Salut Conan,
Pour en dire plus sur François Chasseigne, je reprendrais quasiment textuellement, pages 150 et 151, le passage le concernant, dans le travail de Philippe Robrieux sur l'histoire interne du PCF, dont parlait le camarade Naïké sur un autre fil.
Dans la lutte anti - militariste et du développement des cellules communistes dans l'armée dans les années 20, notamment en Rhénanie occupée en 1923, à l'heure ou sonnait la Révolution allemande, travail dont s'occupait en France la Jeunesse communiste, "l'homme clef" de ce secteur clandestin était François chasseigne.
Il avait été choisi pour ce travail à la section militaire clandestine de la JC, parce qu'il parlait allemand, (pseudonyme de Mercier dans le journal "L'Avant - Garde"), et était déjà en 1923 à 21 ans, un révolutionnaire professionnel, soit un appointé, permanent, de la JC.

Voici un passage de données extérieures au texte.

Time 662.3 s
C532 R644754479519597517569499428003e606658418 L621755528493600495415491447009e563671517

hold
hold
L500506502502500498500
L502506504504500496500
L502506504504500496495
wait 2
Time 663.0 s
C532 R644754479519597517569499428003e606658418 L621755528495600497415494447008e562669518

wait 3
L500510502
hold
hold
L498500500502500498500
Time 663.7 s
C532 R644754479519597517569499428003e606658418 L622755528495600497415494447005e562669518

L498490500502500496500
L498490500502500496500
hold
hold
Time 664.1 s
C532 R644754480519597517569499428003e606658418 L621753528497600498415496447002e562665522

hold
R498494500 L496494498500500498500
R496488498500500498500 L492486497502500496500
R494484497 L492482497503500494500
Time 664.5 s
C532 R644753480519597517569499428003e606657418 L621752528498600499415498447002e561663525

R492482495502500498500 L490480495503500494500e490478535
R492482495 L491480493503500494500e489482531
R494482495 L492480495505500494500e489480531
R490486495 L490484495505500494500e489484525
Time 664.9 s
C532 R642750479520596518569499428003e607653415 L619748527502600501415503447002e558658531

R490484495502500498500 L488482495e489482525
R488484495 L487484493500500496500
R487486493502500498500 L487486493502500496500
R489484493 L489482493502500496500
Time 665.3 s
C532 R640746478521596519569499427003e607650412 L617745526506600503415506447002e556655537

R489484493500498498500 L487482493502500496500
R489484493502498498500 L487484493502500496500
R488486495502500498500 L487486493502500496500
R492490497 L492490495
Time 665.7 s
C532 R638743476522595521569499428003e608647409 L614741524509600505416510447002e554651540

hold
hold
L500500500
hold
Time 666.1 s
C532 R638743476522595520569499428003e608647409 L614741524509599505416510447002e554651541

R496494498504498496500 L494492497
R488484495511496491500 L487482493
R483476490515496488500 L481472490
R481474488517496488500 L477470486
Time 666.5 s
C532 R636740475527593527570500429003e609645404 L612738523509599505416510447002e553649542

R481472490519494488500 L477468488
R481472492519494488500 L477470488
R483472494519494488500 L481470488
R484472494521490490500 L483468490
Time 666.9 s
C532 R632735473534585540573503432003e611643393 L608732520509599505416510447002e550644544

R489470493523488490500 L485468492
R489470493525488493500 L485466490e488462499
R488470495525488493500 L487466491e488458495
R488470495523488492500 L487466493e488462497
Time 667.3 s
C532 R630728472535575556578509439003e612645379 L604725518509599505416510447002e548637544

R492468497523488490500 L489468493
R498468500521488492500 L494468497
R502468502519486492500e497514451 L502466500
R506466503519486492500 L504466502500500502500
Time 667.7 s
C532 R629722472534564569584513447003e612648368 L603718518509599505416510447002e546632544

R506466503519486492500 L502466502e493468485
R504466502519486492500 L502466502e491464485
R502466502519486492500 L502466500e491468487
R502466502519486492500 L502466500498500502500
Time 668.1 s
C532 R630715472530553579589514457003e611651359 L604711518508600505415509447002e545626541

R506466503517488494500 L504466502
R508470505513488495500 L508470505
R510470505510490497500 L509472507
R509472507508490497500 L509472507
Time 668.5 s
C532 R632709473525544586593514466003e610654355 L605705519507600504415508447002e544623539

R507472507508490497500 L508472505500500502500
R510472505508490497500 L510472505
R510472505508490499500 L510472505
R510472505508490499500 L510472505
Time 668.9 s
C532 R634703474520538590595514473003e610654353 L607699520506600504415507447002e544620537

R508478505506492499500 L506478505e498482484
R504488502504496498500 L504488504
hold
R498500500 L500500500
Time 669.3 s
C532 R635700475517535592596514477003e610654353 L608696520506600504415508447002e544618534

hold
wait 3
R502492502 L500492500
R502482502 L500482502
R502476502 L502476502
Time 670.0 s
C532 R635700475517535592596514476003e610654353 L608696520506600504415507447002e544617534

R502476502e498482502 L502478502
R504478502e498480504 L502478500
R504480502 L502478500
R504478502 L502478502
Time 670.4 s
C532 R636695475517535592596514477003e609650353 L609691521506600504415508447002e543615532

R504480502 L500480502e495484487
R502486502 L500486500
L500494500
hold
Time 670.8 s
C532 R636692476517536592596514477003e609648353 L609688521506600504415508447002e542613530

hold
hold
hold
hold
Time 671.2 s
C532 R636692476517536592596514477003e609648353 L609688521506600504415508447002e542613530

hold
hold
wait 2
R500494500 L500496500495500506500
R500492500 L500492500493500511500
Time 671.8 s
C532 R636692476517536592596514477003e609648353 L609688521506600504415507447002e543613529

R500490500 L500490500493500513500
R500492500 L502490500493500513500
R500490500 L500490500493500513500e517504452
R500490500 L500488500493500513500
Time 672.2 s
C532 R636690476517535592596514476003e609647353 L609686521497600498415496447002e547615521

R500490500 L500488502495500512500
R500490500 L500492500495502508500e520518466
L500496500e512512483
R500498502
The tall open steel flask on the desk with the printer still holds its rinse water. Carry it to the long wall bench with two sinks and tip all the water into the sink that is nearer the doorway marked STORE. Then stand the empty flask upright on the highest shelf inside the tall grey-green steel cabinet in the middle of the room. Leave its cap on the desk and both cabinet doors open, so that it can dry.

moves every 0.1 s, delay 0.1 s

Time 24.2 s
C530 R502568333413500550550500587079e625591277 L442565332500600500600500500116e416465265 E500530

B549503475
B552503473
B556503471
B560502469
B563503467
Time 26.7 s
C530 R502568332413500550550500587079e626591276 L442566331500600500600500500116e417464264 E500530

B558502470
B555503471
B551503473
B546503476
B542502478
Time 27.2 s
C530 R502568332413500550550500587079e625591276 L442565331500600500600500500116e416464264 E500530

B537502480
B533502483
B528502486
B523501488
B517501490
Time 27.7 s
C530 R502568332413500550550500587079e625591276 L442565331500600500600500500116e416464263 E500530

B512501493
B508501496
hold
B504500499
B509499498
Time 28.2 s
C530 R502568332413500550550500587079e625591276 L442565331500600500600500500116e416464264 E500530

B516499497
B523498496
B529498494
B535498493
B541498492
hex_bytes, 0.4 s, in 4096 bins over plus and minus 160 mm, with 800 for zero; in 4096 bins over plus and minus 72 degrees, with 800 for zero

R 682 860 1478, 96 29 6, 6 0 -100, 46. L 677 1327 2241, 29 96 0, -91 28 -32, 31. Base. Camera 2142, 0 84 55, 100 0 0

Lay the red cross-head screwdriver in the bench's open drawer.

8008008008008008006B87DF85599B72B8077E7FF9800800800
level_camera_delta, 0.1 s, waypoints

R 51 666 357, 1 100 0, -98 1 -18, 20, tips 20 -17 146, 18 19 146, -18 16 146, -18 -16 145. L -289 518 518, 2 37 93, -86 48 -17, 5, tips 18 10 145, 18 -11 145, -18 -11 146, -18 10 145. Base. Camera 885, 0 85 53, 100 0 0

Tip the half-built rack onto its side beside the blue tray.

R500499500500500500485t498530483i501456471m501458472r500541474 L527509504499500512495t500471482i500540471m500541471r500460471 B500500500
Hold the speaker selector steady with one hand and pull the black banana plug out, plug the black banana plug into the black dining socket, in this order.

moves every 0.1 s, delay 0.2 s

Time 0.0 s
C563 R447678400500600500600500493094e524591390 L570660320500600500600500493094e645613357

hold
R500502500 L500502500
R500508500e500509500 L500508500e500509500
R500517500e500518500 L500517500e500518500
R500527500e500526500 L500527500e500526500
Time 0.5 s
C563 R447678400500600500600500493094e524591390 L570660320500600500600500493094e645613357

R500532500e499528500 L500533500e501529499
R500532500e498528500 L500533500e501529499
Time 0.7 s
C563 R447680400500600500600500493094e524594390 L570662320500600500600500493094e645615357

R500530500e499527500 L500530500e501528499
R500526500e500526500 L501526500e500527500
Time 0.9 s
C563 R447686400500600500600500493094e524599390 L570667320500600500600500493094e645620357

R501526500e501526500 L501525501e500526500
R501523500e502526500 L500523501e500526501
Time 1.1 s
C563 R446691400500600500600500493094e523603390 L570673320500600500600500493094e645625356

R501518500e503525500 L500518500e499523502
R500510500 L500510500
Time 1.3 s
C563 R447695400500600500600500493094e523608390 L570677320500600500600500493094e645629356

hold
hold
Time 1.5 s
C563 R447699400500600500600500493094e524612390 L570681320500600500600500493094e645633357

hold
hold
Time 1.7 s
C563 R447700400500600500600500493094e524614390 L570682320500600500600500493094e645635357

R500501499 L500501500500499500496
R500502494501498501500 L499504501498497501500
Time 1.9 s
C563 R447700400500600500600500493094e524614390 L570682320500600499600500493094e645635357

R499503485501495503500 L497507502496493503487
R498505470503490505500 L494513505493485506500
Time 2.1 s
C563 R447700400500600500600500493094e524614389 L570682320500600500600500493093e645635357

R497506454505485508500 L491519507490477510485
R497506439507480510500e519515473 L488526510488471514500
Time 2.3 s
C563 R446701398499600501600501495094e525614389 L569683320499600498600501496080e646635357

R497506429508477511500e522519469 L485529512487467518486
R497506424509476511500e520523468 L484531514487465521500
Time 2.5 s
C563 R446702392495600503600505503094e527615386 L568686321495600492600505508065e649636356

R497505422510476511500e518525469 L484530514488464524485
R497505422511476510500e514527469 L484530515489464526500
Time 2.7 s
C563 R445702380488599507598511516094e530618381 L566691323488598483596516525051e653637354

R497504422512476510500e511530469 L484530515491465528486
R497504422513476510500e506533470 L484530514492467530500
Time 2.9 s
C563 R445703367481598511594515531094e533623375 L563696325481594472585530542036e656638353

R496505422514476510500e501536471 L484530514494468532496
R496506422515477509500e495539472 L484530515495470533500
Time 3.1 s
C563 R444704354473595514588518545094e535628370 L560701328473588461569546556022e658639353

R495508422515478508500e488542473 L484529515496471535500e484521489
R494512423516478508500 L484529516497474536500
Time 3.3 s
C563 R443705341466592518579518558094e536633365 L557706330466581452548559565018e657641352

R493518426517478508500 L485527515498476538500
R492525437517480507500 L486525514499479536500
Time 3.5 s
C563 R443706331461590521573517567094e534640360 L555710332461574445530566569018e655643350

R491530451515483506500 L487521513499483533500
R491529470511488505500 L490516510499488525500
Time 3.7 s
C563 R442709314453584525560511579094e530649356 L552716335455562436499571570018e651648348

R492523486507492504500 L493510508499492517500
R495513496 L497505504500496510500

Le type était courageux d'ailleurs, responsable du service d'ordre, le revolver au poing, se battant contre les patriotes de Taittinger, lors de l'affaire de la rue Damrémont, à l'occasion des municipales de mai 1925...
Mais bon, comme tu vois, il peut exister d'étranges et d'insoupçonnables destins, Chasseigne dans ce travail anti miltariste chapeauté par le Komintern était accompagné du camarade Voïa Vouïvitch, et comme pas mal de militants communistes, ils vont accumuler des années de prison.
Cependant François Chasseigne appartiendra plus tard au gouvernement de vichy, Voia Vouïvitch, lui, finira, comme tous les communistes oppositionnels, un balle dans la nuque, ou mort de faim, au fin fond du goulag ou d'un isolateur.